Nor will normal property tax revenues improve enough to make a material difference. California property taxes are asymmetric: elastic on the downside because it is comparatively easy to obtain reductions in assessments; but inelastic on the upside because increases in assessments and ad valorem rates are restricted by the barriers erected by the famous Proposition 13.
It follows that the extra revenues needed to fund a plan of arrangement probably will have to come from tax increases. The difficulty is that local tax increases in California generally require a vote of the people.
The objectors' assertion that relief should be rejected because the City did not go to the people for a tax increase before filing a chapter 9 case is not persuasive. Evidence that a majority of local tax measures on the November 2012 ballot in California were passed is not probative of, and does not warrant, a conclusion that Stockton voters would have approved a tax increase. The objectors did not point to a single local measure that was enacted amidst fiscal chaos.
To the contrary, Deis testified credibly that a key lesson learned from his long-term career in California local public administration is that successful local tax measures for general-purpose revenues occur in an atmosphere in which the predicate message is that the fiscal house is already in order. Putting the fiscal house in order so that voters might be willing to entertain tax increases is the whole point of chapter 9.

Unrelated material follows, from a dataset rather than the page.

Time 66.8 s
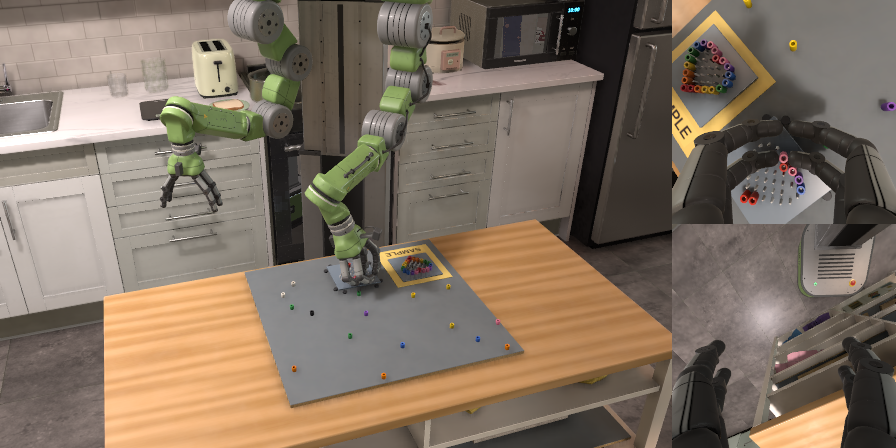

To that end, the chapter 9 plan confirmation standards incorporate the potential need for voter approval. A plan cannot be confirmed unless "electoral approval necessary under applicable nonbankruptcy law in order to carry out any provision of the plan has been obtained, or such provision is expressly conditioned on such approval." 11 U.S.C. § 943(b)(6).
Through that process, a budget can be returned to solvency with a combination of debt adjustment and revenue enhancement, as appropriate to the particular situation.

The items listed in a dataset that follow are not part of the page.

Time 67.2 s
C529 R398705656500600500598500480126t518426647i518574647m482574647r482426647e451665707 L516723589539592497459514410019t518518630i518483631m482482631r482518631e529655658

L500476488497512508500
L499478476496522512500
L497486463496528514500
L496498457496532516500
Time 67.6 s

The sum of the evidence establishes that the City was insolvent by all available measures when it filed its chapter 9 case. It was cash insolvent, unable to pay its debts as they came due as required by
The fourth essential element for chapter 9 eligibility of an insolvent municipality that is authorized under state law to be a chapter 9 debtor is that it "desires to effect a plan to adjust such debts." 11 U.S.C. § 109(c)(4).
The cases equate "desire" with "intent" and make clear that this element is highly subjective. E.g., In re City of Vallejo, 408 B.R. 280, 295 (9th Cir. BAP2009).
At the first level, the question is whether the chapter 9 case was filed for some ulterior motive, such as to buy time or evade creditors, rather than to restructure the City's finances. Vallejo, 408 B.R. at 295; 2 Collier on Bankruptcy ¶ 109.04[3][d], at p. 109-32 (Henry J. Sommer & Alan N. Resnick eds. 16th ed. 2011) (hereafter "Collier").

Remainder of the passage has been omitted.